The P2 tune box has a role not only in modulating the activity of the purine riboswitch but also in specificity. The purine riboswitch family is divided into three distinct binding classes: guanine,5 adenine,14 and 2′-deoxyguanosine.57 In a study that dissected the differences between the xpt-pbuX guanine and Mesoplasma florum type IA 2′-deox-yguanosine aptamers, a single nucleotide difference at the ligand-binding site determines selectivity between the two effector molecules.24 However, it was also found that nucleotides at the base of P2 are responsible for further increasing the selectivity of the RNA for 2′-deoxyguanosine. In the crystallo-graphic structure of the wild-type M. florum IA aptamer complexed to 2′-deoxyguanosine, the equivalent of nucleotide 24 (G33) directly interacts with the 25–45 pair to form a base triple25 in a very different conformation than that observed in the xpt-pbuX aptamer. These observations argue that the P2 tune box is an important feature for influencing the specificity switch from guanine/adenine to 2′-deoxyguanosine in the purine riboswitch family.

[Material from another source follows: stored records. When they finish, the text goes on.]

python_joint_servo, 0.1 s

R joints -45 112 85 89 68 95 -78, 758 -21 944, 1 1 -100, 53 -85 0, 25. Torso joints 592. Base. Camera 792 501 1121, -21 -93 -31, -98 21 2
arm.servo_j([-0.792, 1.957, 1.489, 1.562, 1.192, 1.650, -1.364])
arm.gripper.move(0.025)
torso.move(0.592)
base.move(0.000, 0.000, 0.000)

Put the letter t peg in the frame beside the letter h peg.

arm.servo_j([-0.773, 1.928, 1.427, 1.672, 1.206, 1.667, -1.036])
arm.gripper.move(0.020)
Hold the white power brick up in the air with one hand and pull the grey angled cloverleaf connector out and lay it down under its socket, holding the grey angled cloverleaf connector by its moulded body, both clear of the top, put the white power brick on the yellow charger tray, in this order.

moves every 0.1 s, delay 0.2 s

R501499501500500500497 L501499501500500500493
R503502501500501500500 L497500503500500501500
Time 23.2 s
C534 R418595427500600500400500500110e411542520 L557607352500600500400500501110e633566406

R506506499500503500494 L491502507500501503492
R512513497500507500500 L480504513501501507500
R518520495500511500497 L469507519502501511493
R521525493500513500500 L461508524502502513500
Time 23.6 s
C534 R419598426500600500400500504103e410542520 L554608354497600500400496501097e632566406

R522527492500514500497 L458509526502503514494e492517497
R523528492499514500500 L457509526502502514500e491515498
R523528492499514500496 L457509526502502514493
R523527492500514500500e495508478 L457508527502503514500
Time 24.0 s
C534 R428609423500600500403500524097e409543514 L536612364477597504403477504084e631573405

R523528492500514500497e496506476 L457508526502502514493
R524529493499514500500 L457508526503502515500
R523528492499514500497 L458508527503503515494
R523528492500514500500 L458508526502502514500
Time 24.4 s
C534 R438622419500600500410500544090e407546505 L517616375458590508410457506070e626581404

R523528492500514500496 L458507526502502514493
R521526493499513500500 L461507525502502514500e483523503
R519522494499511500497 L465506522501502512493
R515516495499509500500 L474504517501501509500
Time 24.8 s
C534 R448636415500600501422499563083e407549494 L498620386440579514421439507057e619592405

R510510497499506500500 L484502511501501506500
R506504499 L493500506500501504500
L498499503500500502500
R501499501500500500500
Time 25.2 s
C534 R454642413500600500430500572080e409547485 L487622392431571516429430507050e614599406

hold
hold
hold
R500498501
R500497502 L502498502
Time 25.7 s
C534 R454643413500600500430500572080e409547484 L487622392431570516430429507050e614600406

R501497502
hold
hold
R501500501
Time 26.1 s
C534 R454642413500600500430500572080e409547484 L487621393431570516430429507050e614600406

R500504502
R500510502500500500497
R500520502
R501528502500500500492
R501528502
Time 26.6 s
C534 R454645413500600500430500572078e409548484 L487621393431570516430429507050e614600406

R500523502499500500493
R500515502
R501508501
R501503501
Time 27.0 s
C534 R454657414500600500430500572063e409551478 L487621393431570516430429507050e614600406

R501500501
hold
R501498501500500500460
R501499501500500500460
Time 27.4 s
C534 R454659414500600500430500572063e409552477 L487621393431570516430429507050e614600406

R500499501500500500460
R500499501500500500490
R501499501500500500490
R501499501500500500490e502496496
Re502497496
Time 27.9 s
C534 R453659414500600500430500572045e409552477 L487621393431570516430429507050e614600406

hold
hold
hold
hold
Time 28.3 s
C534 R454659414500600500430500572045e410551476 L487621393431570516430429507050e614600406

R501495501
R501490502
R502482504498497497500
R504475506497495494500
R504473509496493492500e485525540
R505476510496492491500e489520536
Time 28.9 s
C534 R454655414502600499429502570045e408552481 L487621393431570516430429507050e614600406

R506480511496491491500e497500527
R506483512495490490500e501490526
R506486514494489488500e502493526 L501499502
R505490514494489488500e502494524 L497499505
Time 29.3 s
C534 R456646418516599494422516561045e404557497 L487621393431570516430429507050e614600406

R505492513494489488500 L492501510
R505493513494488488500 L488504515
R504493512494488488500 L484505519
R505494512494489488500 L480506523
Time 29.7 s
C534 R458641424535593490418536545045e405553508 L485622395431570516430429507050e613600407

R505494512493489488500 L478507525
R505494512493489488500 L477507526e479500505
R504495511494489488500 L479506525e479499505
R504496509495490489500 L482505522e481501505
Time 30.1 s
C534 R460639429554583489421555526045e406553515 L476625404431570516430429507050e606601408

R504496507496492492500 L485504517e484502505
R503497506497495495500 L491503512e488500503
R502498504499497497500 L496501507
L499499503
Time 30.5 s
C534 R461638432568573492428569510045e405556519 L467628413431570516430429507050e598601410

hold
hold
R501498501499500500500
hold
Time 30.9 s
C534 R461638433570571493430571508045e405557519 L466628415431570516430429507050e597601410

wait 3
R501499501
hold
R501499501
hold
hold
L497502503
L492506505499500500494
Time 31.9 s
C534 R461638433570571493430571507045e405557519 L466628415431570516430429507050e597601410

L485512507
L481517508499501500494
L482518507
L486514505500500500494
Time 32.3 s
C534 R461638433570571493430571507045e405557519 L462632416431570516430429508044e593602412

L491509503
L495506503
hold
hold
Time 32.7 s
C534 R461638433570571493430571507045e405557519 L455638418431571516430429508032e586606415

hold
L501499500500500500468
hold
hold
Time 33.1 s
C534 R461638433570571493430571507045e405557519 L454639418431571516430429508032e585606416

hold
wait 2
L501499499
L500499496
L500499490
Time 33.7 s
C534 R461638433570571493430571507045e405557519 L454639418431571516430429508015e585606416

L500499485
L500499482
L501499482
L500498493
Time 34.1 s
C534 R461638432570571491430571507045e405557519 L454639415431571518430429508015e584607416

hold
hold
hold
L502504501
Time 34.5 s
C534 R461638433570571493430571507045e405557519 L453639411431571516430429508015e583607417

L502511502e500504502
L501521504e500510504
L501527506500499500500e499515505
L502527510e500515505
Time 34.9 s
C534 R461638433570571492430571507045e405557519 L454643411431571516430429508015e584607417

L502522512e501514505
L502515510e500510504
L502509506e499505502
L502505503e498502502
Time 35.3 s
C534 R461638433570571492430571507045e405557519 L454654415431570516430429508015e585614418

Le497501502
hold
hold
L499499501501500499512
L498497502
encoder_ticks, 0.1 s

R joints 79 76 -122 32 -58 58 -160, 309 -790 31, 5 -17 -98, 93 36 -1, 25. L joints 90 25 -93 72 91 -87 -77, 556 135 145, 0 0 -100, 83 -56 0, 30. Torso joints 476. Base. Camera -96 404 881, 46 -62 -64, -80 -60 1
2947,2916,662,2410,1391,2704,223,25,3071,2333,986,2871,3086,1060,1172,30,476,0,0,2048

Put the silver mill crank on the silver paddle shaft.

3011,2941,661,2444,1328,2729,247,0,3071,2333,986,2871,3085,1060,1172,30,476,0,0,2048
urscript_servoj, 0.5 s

The role of the P2 tune box appears to be to modulate the stability of the ligand-aptamer complex. A detailed analysis of the crystal structures of the 1A, 1U, 9A, and 9U variants reveals that each adopts a nearly identical conformation, indicating that the P2 tune box has little impact on the final architecture of the complex. Chemical probing of the dynamics of each variant reveals that in each RNA, the most dynamic elements in the absence of ligand are J1/2 and J2/3, consistent with previous work. In each of the variants (Fig. 7), the pattern of reactivity in J2/3 is virtually identical, indicating that the P2 tune box likely does not affect the dynamics of J2/3. Instead, we observe idiosyncratic patterns of reactivity for J1/2 (nucleotides 21–23) and nucleotides 24 and 25. Further, we do not observe consistently greater reactivity in non-natural variants or other systematic differences that would distinguish the two sets of RNAs. Nonetheless, the binding data strongly suggest that the non-natural variants are less stable by virtue of faster dissociation rates that confer a kinetically controlled mode of regulation. This kinetic control can lead to novel properties of the riboswitch that cannot be imparted by thermodynamically controlled regulatory mechanisms. In a recent study of the lysine riboswitch, we demonstrate that this phenomenon resulted in a riboswitch that is sensitive to both effector and nucleotide triphosphate (NTP) concentrations under biological conditions, the latter being a proxy for the overall metabolic state of the cell.44

Tuning the dynamics of RNAs appears to be an important aspect of the biological function of a wide assortment of biological RNAs, including riboswitches.58,59 Analysis of the unbound SAM-I riboswitch aptamer using a variety of structural and computational approaches revealed that it transiently samples “bound-like conformations”.54 Similar behavior has been observed in the SAM-II,6061 FMN, 55 and preQ1 riboswitch aptamers, 62 suggesting that the conformational selection is a broadly utilized means of efficient binding by the effector molecule. Beyond riboswitches, it has been shown that helical sequences adjacent to an internal bulge within the HIV transactivation region significantly influence the binding properties of small-molecule compounds.63 In this work, we also observe that naturally occurring P2 tune boxes tend to have faster association rates, which in the conformational selection model is the result of increased sampling of the bound-like conformations recognized by the effector. Our data provide the first mechanistic insights into how a specific sequence module can be employed to tune both binding and regulatory activities of riboswitches and establish a framework for understanding how activity tuning is achieved in other RNAs.

Materials and Methods

Bioinformatics

The starting alignment was obtained from the RNASTAR structural RNA alignment repository23 (RST00106). This alignment was chosen as a starting point because we wanted a high-quality alignment, which was backed by a crystal structure. From this starting alignment, we included all sequences that contain seven base pairs in P2 and P3 helix and a fixed number of bases in J1/2 (3 nt), L2 (7 nt), J2/3 (8 nt), L3 (7 nt), and J3/1 (2 nt).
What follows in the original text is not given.